Он схватил ее мокрую руку, потянул к себе и задохнулся.
— Знаю, тошно… Раньше знал я, что тебе тошно будет, а…
Санька сглотнула слезы и отдернула руку.
— Ну, иди… Еще увидят…
Матюха покорно удалился. Он ни разу не оглянулся на Саньку. С него было довольно. Остаток дня он был весел, шутил с подпасками, рассказывал им длинные путаные сказки и даже разрешил прокатиться на поповой корове.
Этот день был для Матюхи самым радостным. Он чувствовал, какая в нем таится любовь к Саньке, и любви этой не будет конца.
С этого дня он вечерами все ждал чего-то, долго сидел на завалинке своей избы, потом проходил на село, чутко прислушивался к каждому шороху, присаживался на крыльцах к девкам и опять уходил в поисках непонятного, того, что должно непременно случиться.
Была тихая, оглушенная треском кузнечиков ночь. Половинчатая луна тихо взбиралась на небесный взлобок, встретила на своем пути облако и, усталая, окуталась в его синие пуховые недра, надолго успокоилась там. Уже отметили благодатность ночи полночные петухи. Матюха брел садами, не замечая дороги: текли и текли мысли, как ночные часы, пересыпанные далеким ржаньем лошади, шорохом потревоженной в листве птицы, лягушечьим выкриком. Попробуй, собери эти звуки и восстанови!
У поповой дорожки его окликнул голос. Матюха не подумал сразу, что это зовут его, не отозвался, но голос прозвучал еще раз отчетливее, и Матюха с забившимся сердцем присел между яблонь, всматриваясь в глубь дорожки. Санька выплыла из мрака неожиданно, ткнулась в руку и сдавленным шепотом сказала:
— Оглох, что ль? Звала, звала…
— А я…
Матюха тряс руки Саньки, переступал с ноги на ногу и не знал, что сказать и что делать. Санька решительно тронулась в глубь сада и позвала:
— Иди сюда.
Матюха тянулся к ней руками, спотыкался и обрывисто шептал:
— Как же это ты? А?
У плетня Санька задержалась и все тем же строго-предостерегающим шепотом ответила:
— Уехал мой-то в Чернаву за товаром в потребиловку. Иди за мной. Не обдерись.
Они перебрались через плетень и очутились у Горюнова шалаша. Санька стала у черного лаза в шалаш, передохнула и невидно усмехнулась.

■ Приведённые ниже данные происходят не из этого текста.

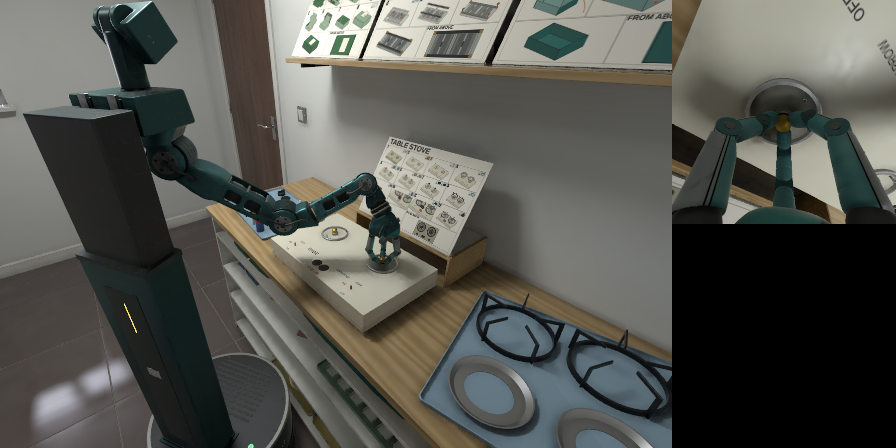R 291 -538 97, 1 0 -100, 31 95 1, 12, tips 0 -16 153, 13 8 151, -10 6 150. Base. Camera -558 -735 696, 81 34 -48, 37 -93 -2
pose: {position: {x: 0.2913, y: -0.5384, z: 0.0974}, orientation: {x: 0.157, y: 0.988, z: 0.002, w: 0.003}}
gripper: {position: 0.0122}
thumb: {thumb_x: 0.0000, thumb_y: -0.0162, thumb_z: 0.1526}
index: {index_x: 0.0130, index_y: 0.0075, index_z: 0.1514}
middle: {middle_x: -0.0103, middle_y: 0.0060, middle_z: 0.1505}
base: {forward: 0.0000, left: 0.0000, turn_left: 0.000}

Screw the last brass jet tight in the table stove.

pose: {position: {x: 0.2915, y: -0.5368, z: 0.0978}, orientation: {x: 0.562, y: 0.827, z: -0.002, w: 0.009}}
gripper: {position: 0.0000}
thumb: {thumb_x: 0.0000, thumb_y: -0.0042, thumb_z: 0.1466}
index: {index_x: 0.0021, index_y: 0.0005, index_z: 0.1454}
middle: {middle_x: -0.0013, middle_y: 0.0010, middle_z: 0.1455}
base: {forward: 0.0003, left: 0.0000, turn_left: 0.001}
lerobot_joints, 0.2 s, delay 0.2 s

— Поджидал-то кого? Меня или Клашу? Новую зазнобу нашел?
— Клашу? — Матюха растерянно развел руками. — На кой она мне… Да разве ей такой нужен?
— Они, московокие-то, никем не брезгуют.
Голос Саньки вдруг стал жесткий, и в нем послышалась злоба. Матюха тронул ее за локоть, обжег пальцы и попросил:
— Не надо… Что пустяки… Ты про себя лучше скажи. У меня сердце по тебе изболело. Верное слово.

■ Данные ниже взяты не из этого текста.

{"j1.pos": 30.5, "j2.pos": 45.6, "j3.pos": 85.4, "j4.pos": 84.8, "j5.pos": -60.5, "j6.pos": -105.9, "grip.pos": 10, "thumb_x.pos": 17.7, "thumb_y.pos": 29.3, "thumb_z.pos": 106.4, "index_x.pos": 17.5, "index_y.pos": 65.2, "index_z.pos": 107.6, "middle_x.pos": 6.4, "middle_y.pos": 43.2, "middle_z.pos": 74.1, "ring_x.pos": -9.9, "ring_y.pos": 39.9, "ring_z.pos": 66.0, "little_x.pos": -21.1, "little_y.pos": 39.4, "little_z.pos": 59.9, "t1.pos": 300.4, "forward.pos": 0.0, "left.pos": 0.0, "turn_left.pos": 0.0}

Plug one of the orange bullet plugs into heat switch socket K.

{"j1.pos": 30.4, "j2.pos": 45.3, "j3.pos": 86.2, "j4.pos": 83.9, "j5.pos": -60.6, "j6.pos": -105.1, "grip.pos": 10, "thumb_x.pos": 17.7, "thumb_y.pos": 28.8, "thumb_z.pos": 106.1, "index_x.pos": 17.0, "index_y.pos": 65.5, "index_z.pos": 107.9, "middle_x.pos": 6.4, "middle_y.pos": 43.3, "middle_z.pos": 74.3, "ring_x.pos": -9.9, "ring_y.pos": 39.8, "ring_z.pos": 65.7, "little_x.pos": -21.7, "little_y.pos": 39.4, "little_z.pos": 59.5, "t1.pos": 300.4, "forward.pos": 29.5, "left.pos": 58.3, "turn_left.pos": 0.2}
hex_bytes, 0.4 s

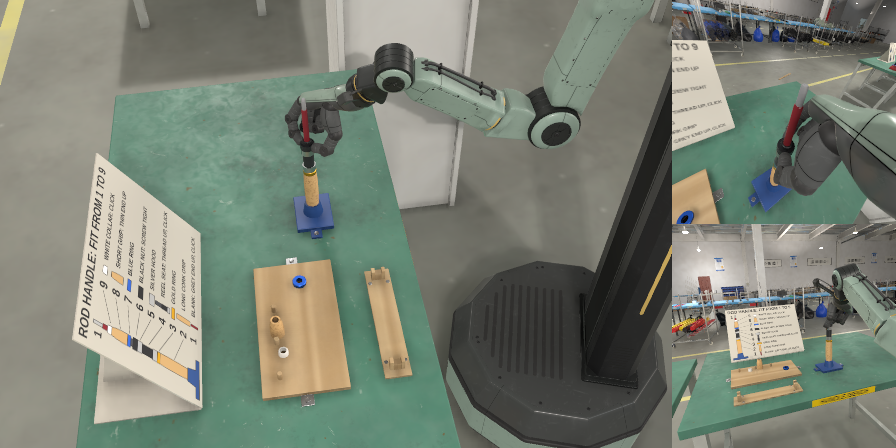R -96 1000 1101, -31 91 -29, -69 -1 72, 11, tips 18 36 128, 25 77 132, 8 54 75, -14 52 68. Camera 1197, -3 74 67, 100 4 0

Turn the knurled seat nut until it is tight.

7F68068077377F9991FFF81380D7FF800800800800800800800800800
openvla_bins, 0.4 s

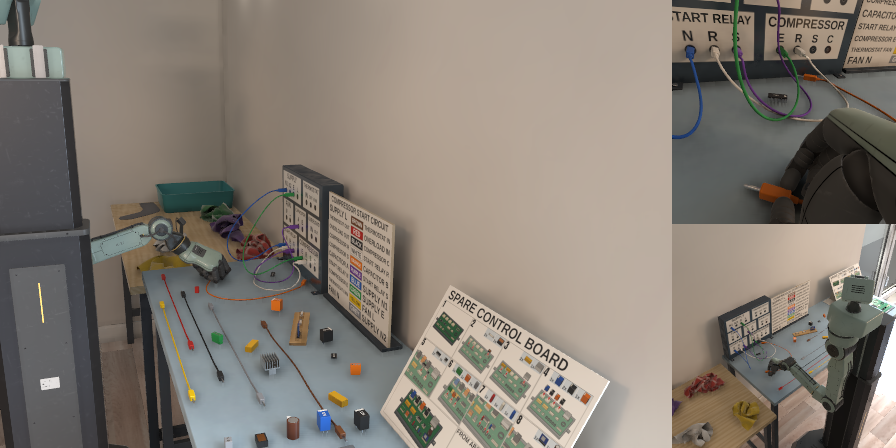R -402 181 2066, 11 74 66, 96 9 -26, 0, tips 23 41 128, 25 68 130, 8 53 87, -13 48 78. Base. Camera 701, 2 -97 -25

— Мать с отцом сбили за Тишку… Нужда заела их совсем. Ждали поддержки.
— Хороша поддержка… Бил он тебя?
Санька долго не отвечала. Закинутая назад голова ее была похожа на белую каменную маску. Потом хрустнула пальцами и сказала:
— Не говори об этом… Лучше погрей меня, Мотя…

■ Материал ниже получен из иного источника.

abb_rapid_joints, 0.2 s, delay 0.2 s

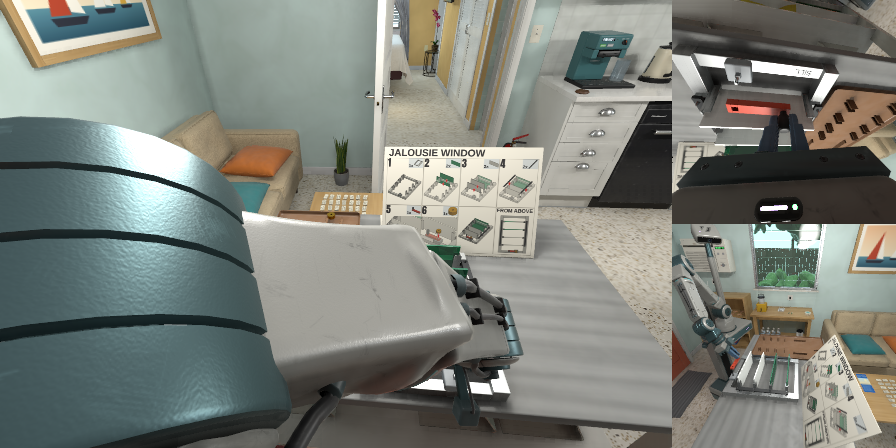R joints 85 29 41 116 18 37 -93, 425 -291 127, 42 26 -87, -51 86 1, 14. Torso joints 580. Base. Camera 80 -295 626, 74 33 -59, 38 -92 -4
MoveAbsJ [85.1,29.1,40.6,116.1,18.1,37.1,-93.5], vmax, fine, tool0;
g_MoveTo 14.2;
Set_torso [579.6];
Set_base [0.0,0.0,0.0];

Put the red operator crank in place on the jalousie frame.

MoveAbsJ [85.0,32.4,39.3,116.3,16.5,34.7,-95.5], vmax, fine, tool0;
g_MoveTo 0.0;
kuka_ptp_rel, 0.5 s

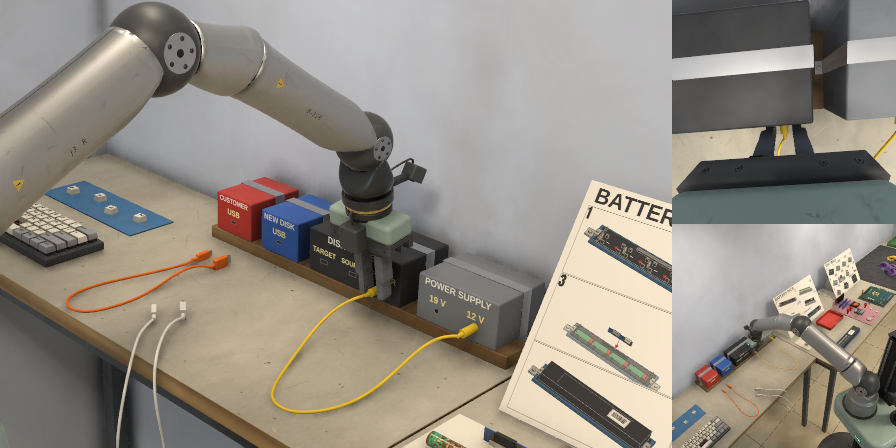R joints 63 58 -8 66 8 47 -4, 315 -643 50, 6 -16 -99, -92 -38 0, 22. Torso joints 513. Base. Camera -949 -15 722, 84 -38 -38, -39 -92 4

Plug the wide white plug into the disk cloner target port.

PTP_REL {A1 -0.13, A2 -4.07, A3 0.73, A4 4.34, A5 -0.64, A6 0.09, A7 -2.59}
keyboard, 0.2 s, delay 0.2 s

Она покорно отдалась его рукам. Он сжимал ее, медленно приближался лицом к ее голове, и у него мелко дрожали в коленках ноги. Губы ее были горячи и сухи. Матюха пил тепло ее дыхания, каждой точкой пальцев ощущал теплоту ее покорного тела, — в этом была странная, сковавшая грудь стальными обручами мука, мука неясных желаний, страх перед грядущим. Санька обняла его за шею, щека ее касалась его щеки, и на губы ему упала горячая капля. Матюха еще туже прижал к себе Саньку, и ему показалось, что это он выдавил из нее глухие рыдания, это его объятия заставили содрогаться ее худые плечи.